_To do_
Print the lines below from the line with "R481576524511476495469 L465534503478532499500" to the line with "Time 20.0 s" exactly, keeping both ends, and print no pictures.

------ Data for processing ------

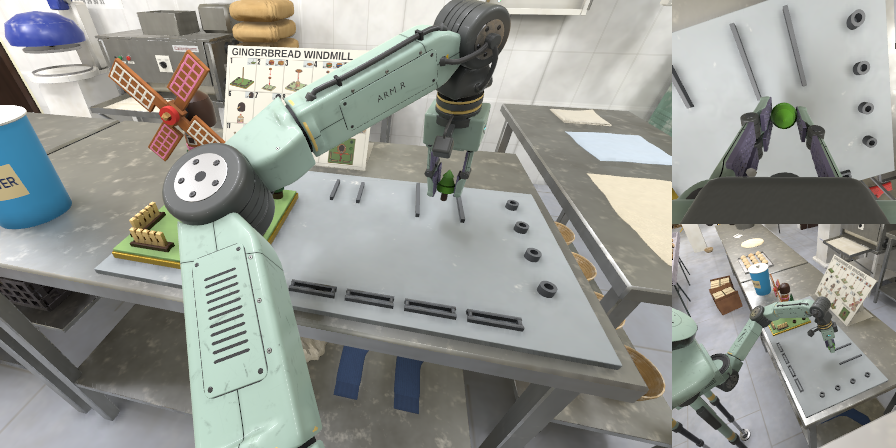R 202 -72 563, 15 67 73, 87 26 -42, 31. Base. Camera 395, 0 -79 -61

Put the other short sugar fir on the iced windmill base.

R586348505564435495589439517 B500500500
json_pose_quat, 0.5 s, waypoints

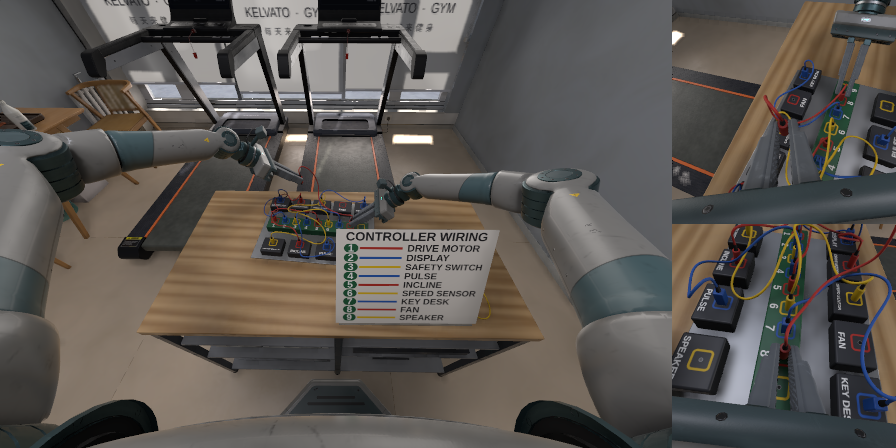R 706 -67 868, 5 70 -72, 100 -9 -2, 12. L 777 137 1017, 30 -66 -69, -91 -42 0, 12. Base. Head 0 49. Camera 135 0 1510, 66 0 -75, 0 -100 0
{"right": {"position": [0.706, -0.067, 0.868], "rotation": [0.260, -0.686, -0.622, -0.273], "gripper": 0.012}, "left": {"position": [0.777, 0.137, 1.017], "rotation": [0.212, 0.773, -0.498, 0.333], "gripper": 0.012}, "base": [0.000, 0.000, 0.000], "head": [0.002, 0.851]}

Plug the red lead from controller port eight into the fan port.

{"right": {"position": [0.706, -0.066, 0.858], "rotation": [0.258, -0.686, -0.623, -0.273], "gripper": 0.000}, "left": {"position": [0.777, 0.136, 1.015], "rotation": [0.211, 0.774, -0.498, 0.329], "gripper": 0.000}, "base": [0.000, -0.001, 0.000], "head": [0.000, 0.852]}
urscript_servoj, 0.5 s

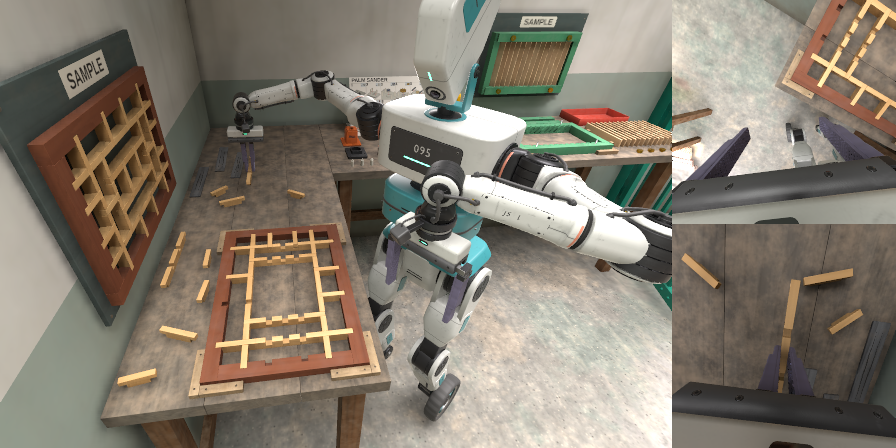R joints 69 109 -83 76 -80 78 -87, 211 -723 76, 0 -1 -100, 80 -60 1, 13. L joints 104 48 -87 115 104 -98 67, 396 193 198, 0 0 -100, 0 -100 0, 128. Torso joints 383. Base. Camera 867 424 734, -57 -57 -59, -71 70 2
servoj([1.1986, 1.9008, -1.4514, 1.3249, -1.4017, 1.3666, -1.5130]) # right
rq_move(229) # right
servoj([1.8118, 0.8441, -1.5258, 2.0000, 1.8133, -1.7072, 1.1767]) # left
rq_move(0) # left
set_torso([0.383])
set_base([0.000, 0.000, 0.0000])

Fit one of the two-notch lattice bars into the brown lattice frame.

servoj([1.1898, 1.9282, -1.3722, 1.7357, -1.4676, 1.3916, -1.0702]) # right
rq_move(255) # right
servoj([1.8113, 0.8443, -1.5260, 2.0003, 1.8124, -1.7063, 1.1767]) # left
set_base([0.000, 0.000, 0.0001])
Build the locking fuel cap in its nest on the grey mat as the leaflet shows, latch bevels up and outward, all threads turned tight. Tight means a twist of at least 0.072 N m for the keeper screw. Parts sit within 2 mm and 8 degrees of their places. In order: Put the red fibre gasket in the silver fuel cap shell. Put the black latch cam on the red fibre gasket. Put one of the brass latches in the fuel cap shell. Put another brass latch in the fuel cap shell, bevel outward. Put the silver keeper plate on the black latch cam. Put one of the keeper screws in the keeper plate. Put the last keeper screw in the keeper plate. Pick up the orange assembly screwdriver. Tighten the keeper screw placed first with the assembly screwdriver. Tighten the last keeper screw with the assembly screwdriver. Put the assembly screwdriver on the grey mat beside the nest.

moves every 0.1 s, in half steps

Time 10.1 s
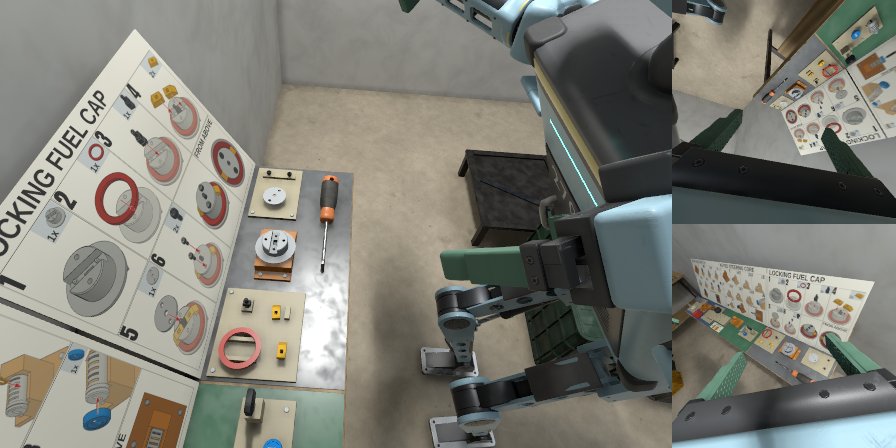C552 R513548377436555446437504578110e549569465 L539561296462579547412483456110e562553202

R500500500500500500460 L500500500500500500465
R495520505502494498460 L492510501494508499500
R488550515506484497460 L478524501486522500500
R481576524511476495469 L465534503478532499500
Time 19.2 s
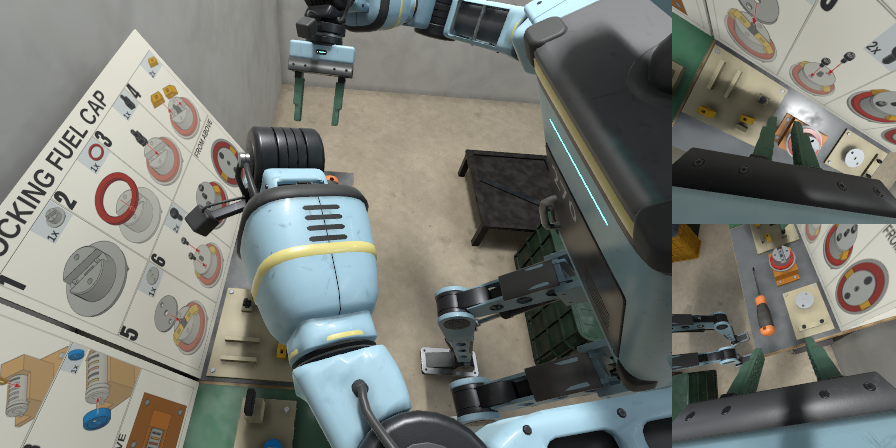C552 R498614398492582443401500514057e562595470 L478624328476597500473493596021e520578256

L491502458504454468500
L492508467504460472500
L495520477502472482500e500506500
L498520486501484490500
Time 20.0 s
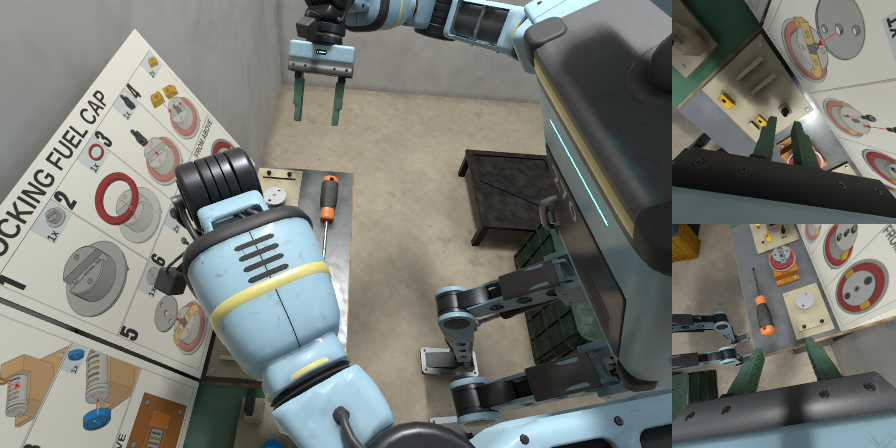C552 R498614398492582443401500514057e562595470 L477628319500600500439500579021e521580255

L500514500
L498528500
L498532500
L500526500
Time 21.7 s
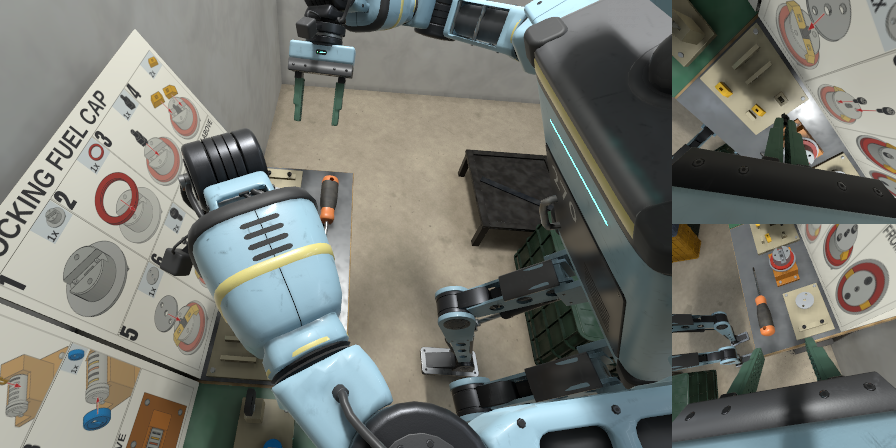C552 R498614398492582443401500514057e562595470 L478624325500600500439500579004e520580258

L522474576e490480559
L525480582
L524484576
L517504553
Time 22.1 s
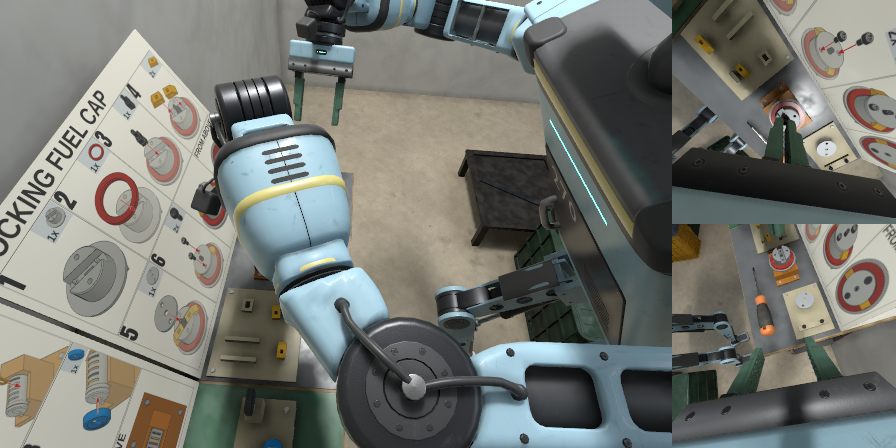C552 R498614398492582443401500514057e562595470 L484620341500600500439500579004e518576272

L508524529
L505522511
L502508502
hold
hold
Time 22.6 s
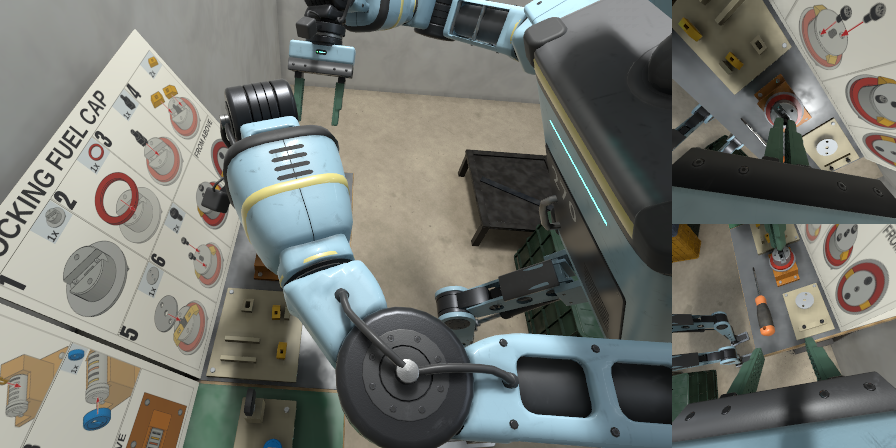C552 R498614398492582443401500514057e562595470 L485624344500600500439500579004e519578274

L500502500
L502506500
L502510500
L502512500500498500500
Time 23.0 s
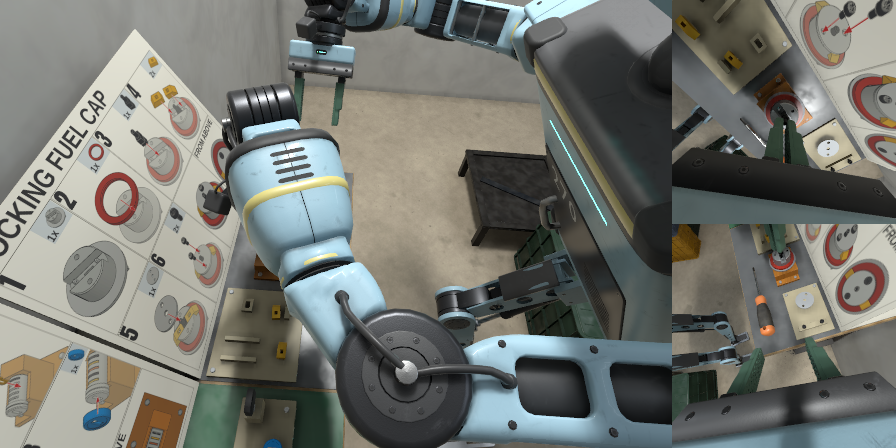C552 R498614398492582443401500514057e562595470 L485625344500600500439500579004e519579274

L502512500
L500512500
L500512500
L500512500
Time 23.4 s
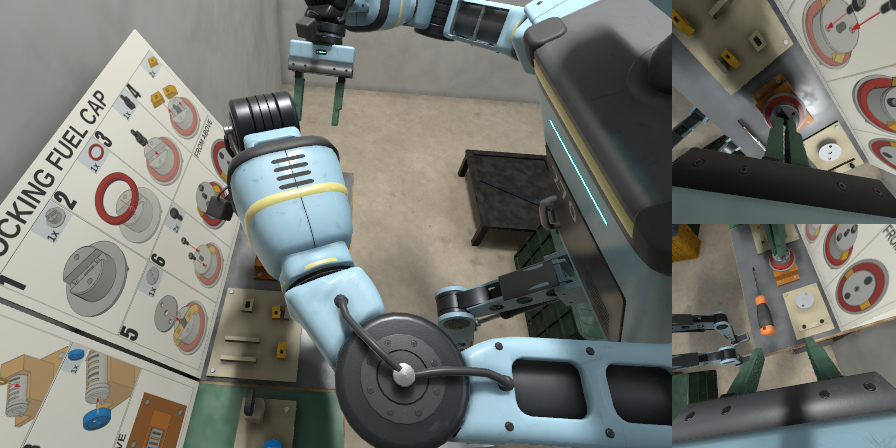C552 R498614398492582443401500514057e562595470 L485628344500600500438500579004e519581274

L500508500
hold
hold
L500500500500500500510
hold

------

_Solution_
R481576524511476495469 L465534503478532499500
Time 19.2 s
C552 R498614398492582443401500514057e562595470 L478624328476597500473493596021e520578256

L491502458504454468500
L492508467504460472500
L495520477502472482500e500506500
L498520486501484490500
Time 20.0 s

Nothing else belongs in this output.